Hacker News new | ask | show | jobs
by rockwotj 897 days ago
Yeah so I had a discussion on Twitter about this, turns out 12GB is small enough to fit into memory, and the author runs submissions by running a solution 5 times in a row, so using direct IO actually hurts because having the kernel cache is a way to enforce the file is in memory for the 4 runs after. I have a direct IO solution with SIMD string search and double parsing, just in C++ (using libraries).
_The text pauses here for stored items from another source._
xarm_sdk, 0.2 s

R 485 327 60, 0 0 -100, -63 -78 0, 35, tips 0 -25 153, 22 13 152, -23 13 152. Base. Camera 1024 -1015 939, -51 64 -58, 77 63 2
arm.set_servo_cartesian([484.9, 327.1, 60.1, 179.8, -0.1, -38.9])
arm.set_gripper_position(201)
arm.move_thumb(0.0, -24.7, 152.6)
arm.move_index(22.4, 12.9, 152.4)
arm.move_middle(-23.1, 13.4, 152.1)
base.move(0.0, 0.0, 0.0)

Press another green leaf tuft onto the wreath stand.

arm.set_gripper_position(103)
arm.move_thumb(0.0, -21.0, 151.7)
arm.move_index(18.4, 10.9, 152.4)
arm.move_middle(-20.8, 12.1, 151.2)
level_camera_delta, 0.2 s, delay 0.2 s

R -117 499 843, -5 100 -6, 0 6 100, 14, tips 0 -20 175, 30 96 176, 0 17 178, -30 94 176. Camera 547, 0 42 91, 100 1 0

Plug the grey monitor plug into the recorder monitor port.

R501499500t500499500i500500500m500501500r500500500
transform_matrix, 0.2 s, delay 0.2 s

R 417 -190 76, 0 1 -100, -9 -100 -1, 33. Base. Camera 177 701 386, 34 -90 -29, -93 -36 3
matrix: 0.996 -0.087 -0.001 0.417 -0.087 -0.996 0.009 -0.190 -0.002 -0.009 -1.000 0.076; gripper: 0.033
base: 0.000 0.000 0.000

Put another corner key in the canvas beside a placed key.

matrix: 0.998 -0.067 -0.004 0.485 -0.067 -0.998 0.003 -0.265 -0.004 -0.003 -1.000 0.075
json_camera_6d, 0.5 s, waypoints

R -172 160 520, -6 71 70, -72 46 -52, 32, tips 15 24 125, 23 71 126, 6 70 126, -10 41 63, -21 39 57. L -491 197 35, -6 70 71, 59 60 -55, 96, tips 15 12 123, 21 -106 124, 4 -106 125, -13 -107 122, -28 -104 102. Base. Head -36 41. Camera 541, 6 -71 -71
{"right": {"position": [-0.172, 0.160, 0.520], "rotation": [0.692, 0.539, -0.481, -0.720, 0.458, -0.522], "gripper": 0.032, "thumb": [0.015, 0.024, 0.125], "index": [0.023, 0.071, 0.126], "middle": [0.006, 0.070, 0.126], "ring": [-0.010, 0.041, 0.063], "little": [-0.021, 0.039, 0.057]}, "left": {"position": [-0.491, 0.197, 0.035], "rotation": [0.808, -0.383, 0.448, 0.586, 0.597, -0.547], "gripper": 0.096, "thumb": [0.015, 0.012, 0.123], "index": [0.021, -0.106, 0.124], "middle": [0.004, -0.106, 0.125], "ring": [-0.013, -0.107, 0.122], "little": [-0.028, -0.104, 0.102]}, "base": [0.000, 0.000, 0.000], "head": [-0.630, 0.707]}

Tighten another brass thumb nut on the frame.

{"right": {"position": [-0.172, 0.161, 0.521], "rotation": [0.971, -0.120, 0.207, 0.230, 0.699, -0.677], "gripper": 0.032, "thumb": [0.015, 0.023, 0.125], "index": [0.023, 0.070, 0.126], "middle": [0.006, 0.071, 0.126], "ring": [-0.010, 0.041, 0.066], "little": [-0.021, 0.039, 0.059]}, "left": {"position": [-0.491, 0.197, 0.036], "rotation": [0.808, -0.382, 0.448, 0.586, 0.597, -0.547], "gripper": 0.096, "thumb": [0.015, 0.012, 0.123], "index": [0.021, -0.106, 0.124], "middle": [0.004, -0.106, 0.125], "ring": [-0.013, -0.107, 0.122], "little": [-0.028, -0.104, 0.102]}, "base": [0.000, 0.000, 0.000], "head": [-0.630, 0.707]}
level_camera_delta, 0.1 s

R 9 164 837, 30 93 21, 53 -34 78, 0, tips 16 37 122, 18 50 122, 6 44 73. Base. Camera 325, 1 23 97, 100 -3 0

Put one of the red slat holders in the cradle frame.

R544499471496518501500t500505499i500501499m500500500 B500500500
It runs in 6 seconds on my 24 core linux box (NVMe).

Code: https://github.com/rockwotj/1brc

Discussion on Filesystem cache: https://x.com/rockwotj/status/1742168024776430041?s=20

4 comments

I missed the "5 times in a row." If you do that, yeah, keeping the whole thing in memory is far better.
> double parsing

In case you haven't noticed yet, the input format guarantees exactly one fractional digit, so you can read a single signed integer followed by `.` and one digit instead.

Yeah I missed this originally, and stuff could be faster with this assumption without a full double parser. The fastest java solution dies some near branchless decoding for these
could you just add the character values eg 49 for ascii 1, and then subtract off the offset once at the end instead of doing atoi on each line?

edit: doh that works for min and max but the average overflows.

Yes. I'm not sure it'll help, but def worth a try.
Wow, that's pretty fast considering how simple main.cc looks. I do love c++. Nice use of coroutines, too.
So you are basically at the mercy of the OS caching algorithm. That sounds like a bad plan for a benchmark. You are not measuring what you think you are (your code), you are measuring the OS caching policy.